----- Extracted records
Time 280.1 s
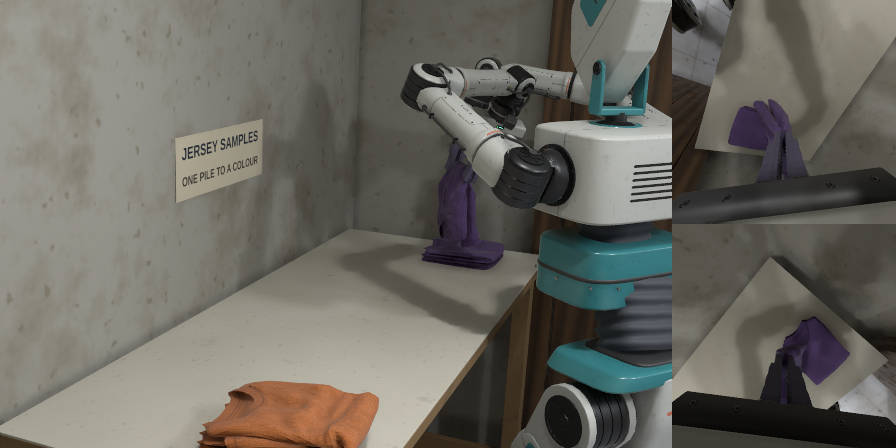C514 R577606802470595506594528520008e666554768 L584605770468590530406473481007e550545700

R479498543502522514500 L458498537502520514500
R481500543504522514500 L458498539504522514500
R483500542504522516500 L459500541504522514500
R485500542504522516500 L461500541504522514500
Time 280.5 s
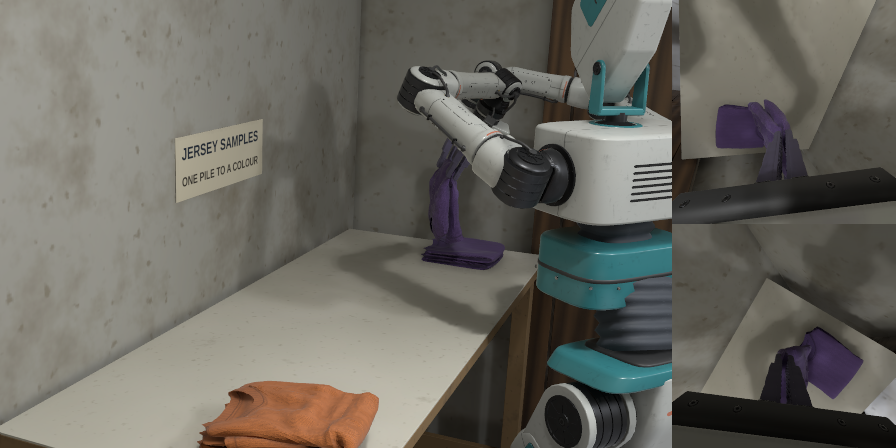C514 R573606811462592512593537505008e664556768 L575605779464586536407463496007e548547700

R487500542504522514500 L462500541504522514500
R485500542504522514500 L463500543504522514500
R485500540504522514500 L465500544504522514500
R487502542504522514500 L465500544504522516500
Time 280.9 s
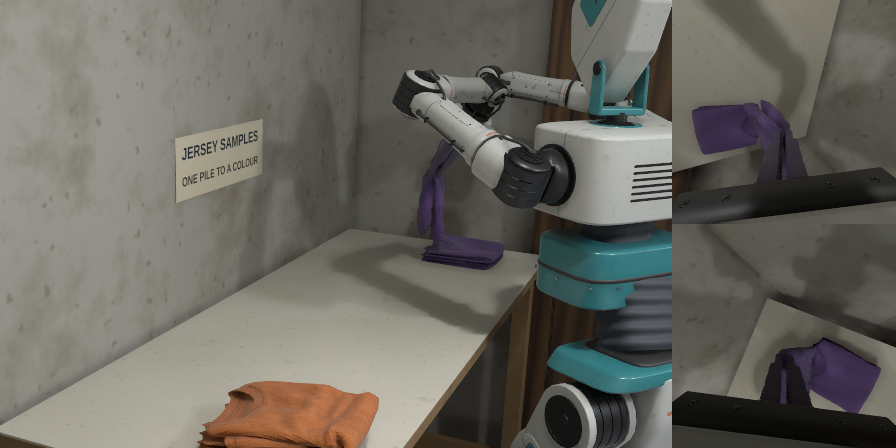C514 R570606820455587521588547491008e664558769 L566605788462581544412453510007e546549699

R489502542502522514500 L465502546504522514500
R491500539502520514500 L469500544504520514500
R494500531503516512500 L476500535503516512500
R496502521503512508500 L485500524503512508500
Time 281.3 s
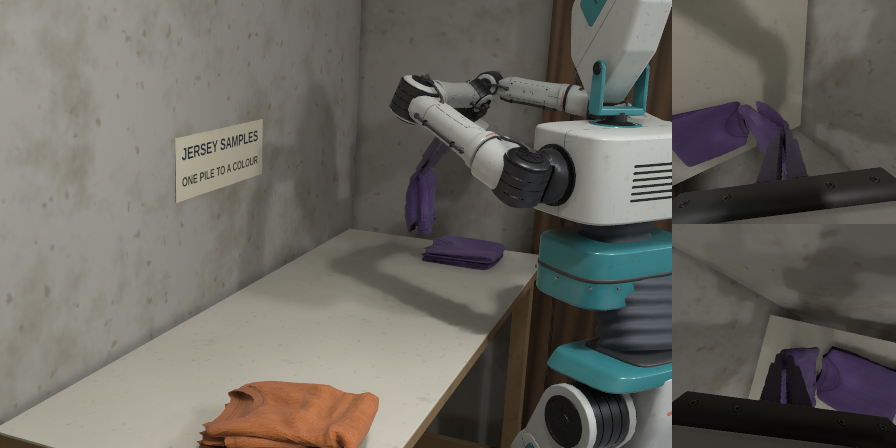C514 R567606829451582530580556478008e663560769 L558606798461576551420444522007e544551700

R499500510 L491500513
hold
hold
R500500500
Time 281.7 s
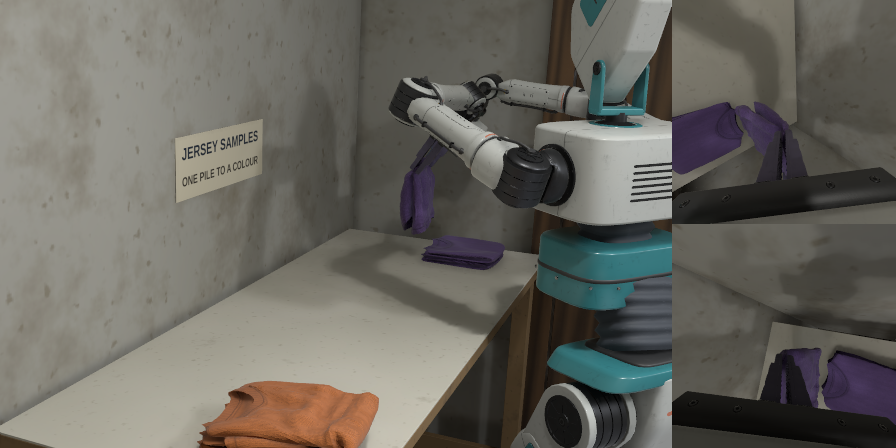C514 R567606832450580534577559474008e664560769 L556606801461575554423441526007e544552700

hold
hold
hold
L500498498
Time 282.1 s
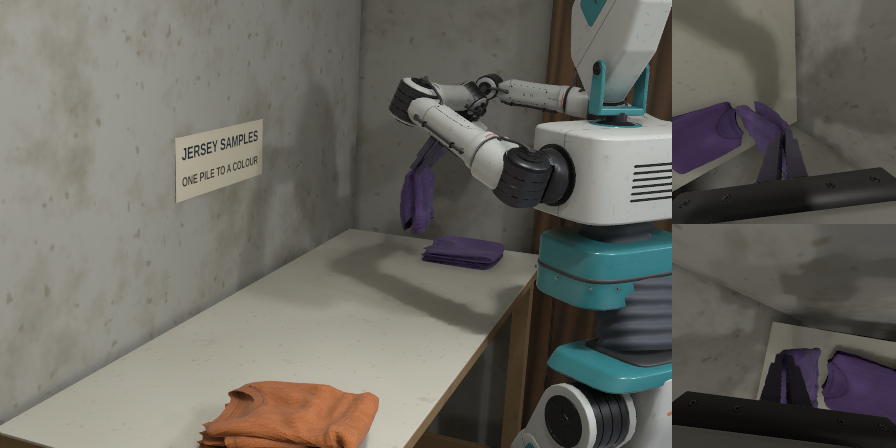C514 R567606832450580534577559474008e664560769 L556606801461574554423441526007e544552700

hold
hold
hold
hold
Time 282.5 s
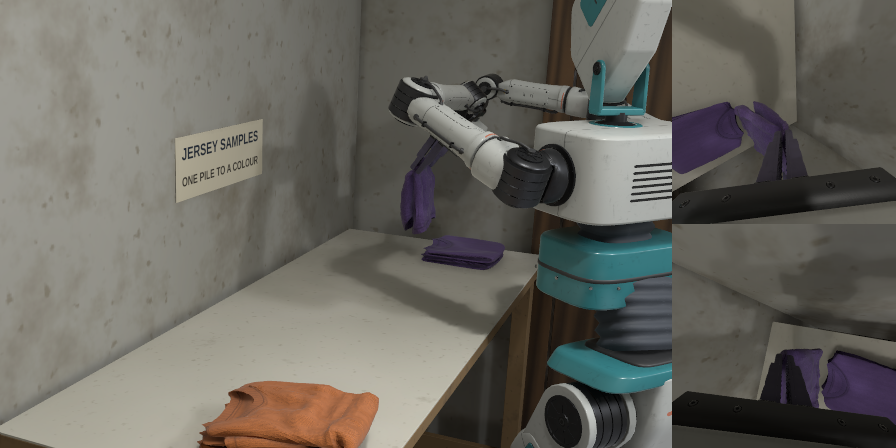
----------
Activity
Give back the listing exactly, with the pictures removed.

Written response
Time 280.1 s
C514 R577606802470595506594528520008e666554768 L584605770468590530406473481007e550545700

R479498543502522514500 L458498537502520514500
R481500543504522514500 L458498539504522514500
R483500542504522516500 L459500541504522514500
R485500542504522516500 L461500541504522514500
Time 280.5 s
C514 R573606811462592512593537505008e664556768 L575605779464586536407463496007e548547700

R487500542504522514500 L462500541504522514500
R485500542504522514500 L463500543504522514500
R485500540504522514500 L465500544504522514500
R487502542504522514500 L465500544504522516500
Time 280.9 s
C514 R570606820455587521588547491008e664558769 L566605788462581544412453510007e546549699

R489502542502522514500 L465502546504522514500
R491500539502520514500 L469500544504520514500
R494500531503516512500 L476500535503516512500
R496502521503512508500 L485500524503512508500
Time 281.3 s
C514 R567606829451582530580556478008e663560769 L558606798461576551420444522007e544551700

R499500510 L491500513
hold
hold
R500500500
Time 281.7 s
C514 R567606832450580534577559474008e664560769 L556606801461575554423441526007e544552700

hold
hold
hold
L500498498
Time 282.1 s
C514 R567606832450580534577559474008e664560769 L556606801461574554423441526007e544552700

hold
hold
hold
hold
Time 282.5 s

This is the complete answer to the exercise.